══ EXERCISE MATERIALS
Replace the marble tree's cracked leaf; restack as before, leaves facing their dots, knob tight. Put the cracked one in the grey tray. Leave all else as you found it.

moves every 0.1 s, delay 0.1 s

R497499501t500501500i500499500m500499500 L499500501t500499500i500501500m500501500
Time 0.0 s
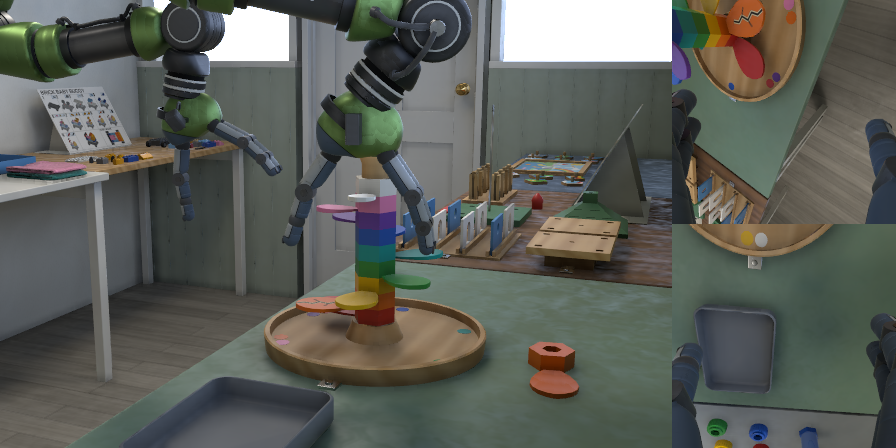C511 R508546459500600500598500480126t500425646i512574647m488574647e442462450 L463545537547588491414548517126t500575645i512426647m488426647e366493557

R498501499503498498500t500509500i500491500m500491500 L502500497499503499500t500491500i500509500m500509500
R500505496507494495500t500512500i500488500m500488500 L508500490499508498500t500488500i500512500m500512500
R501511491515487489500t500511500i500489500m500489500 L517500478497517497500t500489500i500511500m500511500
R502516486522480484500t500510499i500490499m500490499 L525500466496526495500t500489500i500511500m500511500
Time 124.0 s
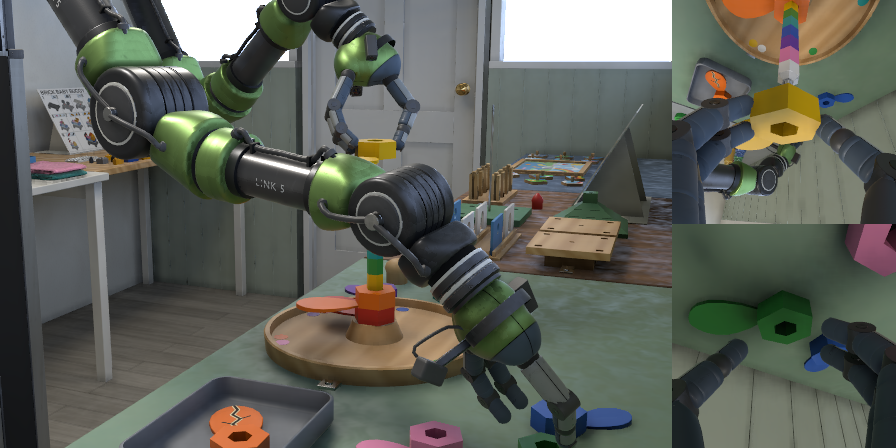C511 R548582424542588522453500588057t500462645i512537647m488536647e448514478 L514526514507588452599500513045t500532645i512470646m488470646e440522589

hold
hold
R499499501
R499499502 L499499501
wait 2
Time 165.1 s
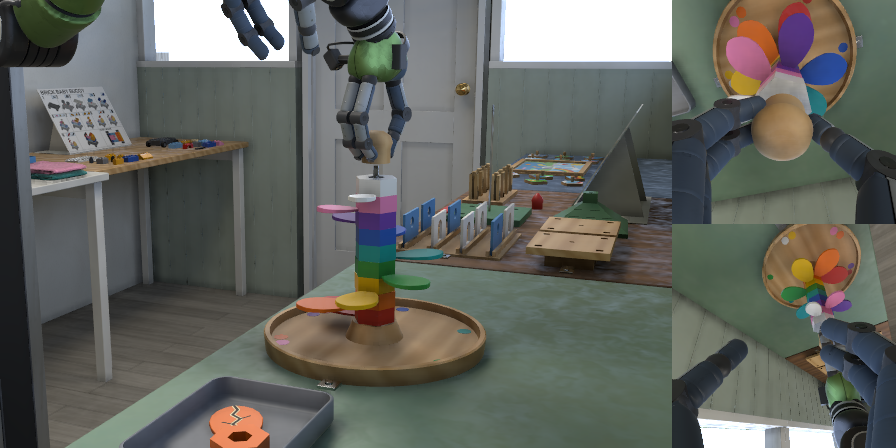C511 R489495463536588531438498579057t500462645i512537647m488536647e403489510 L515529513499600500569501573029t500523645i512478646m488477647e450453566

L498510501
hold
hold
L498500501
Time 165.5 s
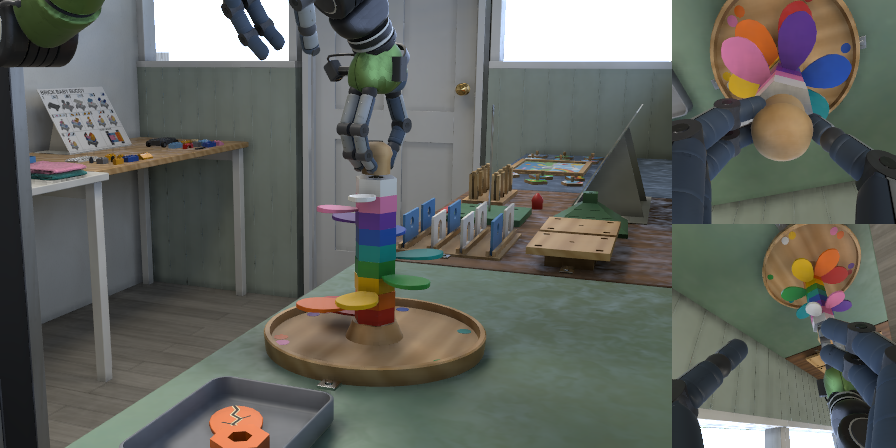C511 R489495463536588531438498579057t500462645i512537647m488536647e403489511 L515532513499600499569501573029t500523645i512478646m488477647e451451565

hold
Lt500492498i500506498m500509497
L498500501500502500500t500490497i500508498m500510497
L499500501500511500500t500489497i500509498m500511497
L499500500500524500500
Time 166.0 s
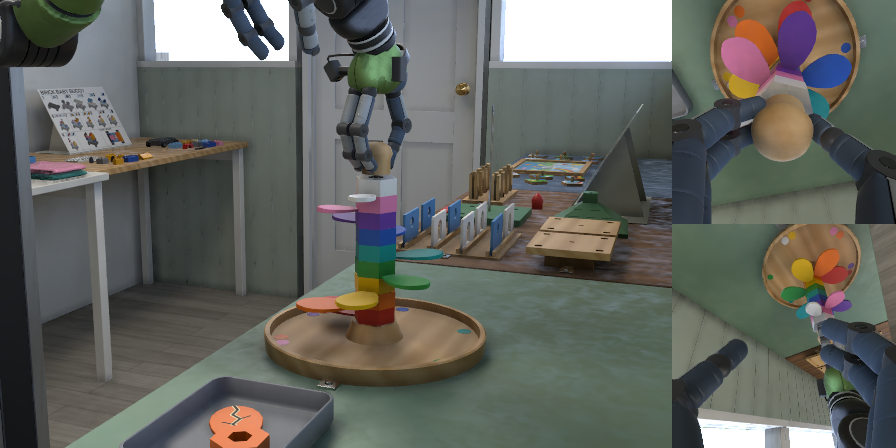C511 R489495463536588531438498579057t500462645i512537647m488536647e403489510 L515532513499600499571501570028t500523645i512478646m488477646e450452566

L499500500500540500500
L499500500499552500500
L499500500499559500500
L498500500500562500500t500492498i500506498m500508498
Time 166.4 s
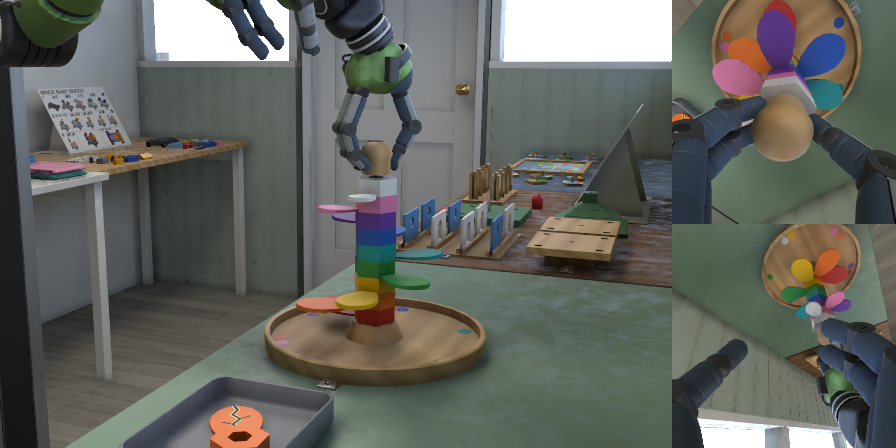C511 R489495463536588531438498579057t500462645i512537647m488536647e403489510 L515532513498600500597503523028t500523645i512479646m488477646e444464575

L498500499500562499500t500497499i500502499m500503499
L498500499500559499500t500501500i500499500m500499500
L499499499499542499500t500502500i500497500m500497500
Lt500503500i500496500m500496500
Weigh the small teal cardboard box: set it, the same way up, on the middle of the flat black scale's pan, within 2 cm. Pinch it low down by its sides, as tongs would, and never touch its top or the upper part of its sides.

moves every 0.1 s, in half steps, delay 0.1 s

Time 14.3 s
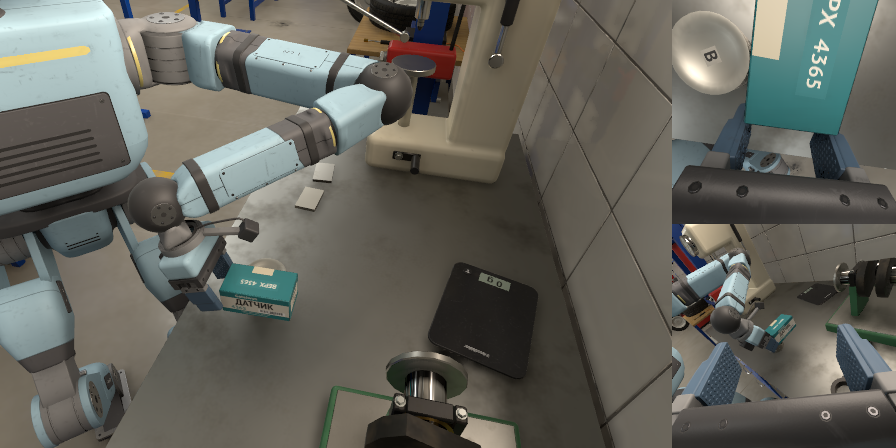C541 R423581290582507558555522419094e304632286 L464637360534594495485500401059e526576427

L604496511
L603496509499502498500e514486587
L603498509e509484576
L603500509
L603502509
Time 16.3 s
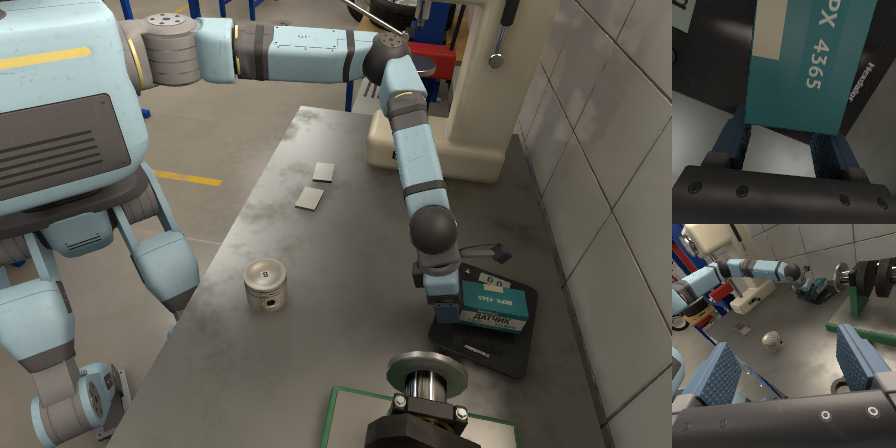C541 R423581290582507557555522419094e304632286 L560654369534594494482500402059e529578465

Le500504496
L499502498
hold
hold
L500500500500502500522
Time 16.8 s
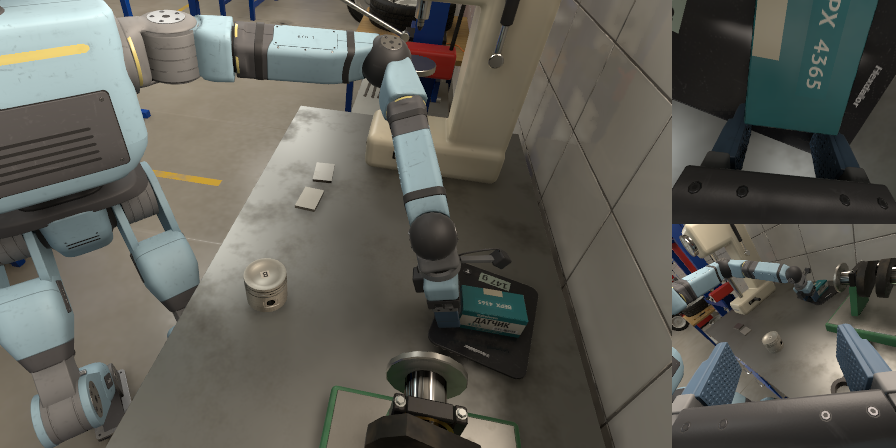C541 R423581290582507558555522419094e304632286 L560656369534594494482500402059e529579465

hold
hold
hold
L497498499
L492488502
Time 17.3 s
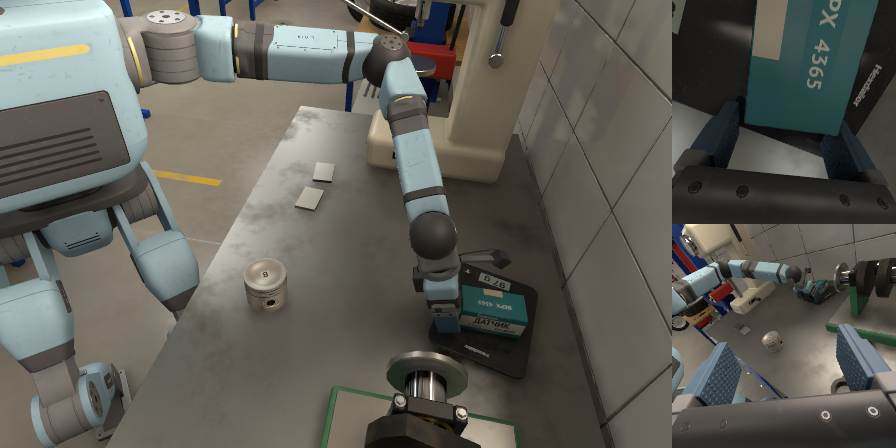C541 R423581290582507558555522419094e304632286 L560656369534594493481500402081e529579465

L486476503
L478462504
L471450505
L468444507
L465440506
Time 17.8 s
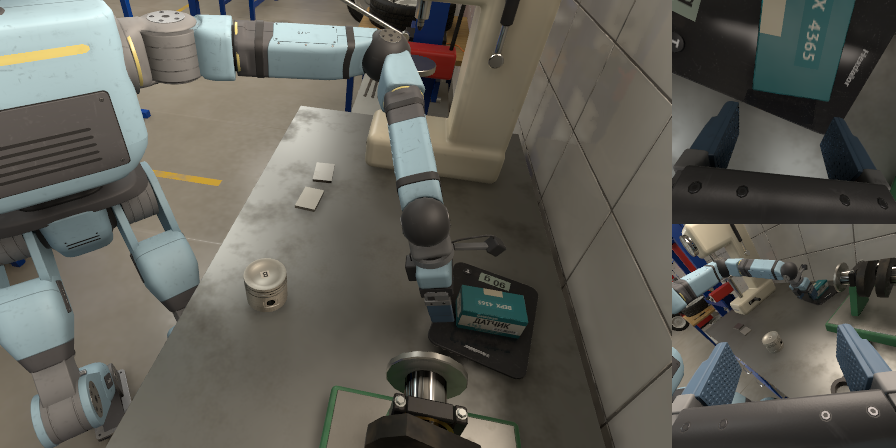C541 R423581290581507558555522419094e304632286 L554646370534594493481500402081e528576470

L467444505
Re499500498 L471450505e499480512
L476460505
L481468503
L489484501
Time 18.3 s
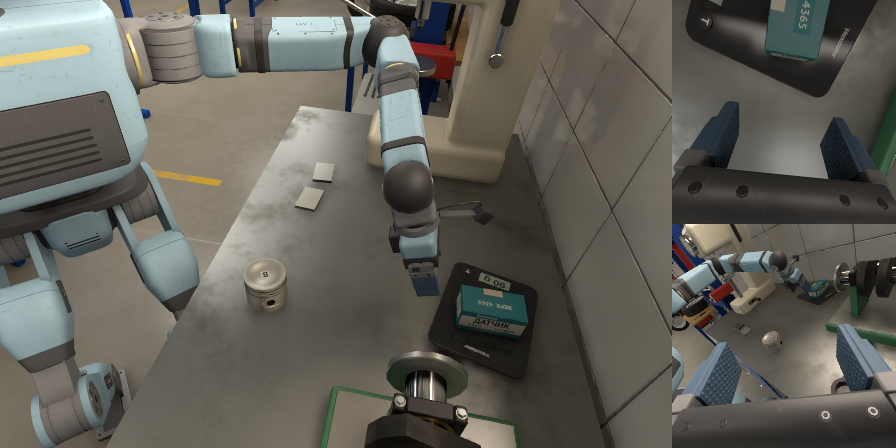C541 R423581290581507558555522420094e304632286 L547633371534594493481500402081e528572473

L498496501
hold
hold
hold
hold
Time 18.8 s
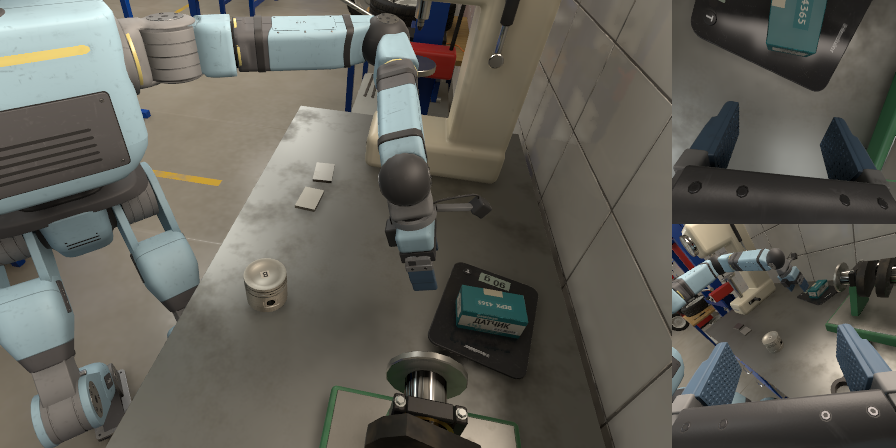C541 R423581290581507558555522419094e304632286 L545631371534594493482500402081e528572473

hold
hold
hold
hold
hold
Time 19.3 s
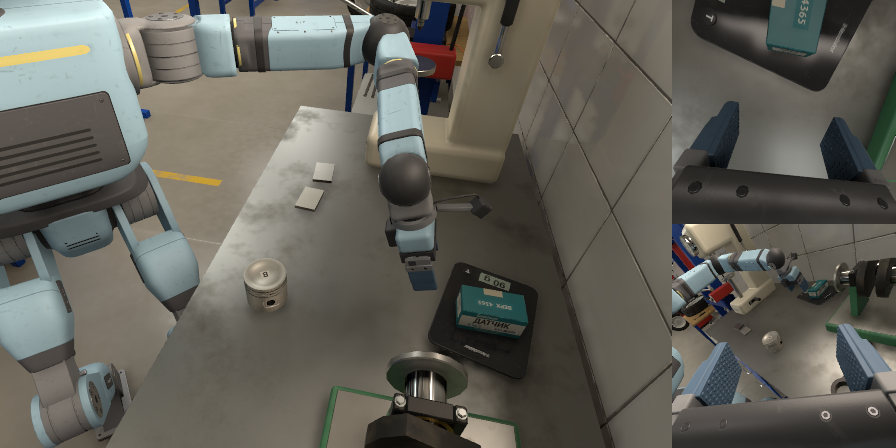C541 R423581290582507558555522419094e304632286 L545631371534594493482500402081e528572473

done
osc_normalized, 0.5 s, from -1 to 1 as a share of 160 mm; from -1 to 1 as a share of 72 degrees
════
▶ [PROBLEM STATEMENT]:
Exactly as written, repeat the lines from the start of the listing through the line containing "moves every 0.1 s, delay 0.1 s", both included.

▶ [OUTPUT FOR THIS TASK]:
Replace the marble tree's cracked leaf; restack as before, leaves facing their dots, knob tight. Put the cracked one in the grey tray. Leave all else as you found it.

moves every 0.1 s, delay 0.1 s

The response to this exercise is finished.